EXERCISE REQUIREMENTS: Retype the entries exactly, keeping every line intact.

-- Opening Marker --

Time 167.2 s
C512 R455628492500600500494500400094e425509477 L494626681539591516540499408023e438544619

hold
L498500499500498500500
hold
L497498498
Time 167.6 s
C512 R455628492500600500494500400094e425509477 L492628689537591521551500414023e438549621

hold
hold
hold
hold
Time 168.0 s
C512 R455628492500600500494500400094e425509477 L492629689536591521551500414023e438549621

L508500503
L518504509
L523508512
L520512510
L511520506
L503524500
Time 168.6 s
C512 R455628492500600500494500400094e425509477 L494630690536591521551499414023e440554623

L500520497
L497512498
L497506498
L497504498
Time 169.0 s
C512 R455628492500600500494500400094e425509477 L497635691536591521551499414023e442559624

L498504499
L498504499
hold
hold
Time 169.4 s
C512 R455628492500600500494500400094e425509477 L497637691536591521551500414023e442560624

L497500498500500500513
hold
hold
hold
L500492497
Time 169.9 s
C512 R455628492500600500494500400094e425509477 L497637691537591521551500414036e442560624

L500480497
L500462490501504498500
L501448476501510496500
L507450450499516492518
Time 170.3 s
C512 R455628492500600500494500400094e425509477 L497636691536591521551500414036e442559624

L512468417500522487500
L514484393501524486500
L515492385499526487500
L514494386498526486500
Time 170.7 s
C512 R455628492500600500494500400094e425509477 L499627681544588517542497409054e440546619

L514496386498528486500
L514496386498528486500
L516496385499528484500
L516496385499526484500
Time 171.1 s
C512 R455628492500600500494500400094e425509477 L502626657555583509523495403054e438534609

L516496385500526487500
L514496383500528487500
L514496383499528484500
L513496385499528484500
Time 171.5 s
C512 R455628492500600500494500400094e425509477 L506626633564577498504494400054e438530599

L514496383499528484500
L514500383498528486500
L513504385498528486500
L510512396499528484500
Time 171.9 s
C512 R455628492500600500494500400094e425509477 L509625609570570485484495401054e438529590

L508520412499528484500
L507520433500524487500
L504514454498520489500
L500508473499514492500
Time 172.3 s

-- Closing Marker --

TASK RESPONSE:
Time 167.2 s
C512 R455628492500600500494500400094e425509477 L494626681539591516540499408023e438544619

hold
L498500499500498500500
hold
L497498498
Time 167.6 s
C512 R455628492500600500494500400094e425509477 L492628689537591521551500414023e438549621

hold
hold
hold
hold
Time 168.0 s
C512 R455628492500600500494500400094e425509477 L492629689536591521551500414023e438549621

L508500503
L518504509
L523508512
L520512510
L511520506
L503524500
Time 168.6 s
C512 R455628492500600500494500400094e425509477 L494630690536591521551499414023e440554623

L500520497
L497512498
L497506498
L497504498
Time 169.0 s
C512 R455628492500600500494500400094e425509477 L497635691536591521551499414023e442559624

L498504499
L498504499
hold
hold
Time 169.4 s
C512 R455628492500600500494500400094e425509477 L497637691536591521551500414023e442560624

L497500498500500500513
hold
hold
hold
L500492497
Time 169.9 s
C512 R455628492500600500494500400094e425509477 L497637691537591521551500414036e442560624

L500480497
L500462490501504498500
L501448476501510496500
L507450450499516492518
Time 170.3 s
C512 R455628492500600500494500400094e425509477 L497636691536591521551500414036e442559624

L512468417500522487500
L514484393501524486500
L515492385499526487500
L514494386498526486500
Time 170.7 s
C512 R455628492500600500494500400094e425509477 L499627681544588517542497409054e440546619

L514496386498528486500
L514496386498528486500
L516496385499528484500
L516496385499526484500
Time 171.1 s
C512 R455628492500600500494500400094e425509477 L502626657555583509523495403054e438534609

L516496385500526487500
L514496383500528487500
L514496383499528484500
L513496385499528484500
Time 171.5 s
C512 R455628492500600500494500400094e425509477 L506626633564577498504494400054e438530599

L514496383499528484500
L514500383498528486500
L513504385498528486500
L510512396499528484500
Time 171.9 s
C512 R455628492500600500494500400094e425509477 L509625609570570485484495401054e438529590

L508520412499528484500
L507520433500524487500
L504514454498520489500
L500508473499514492500
Time 172.3 s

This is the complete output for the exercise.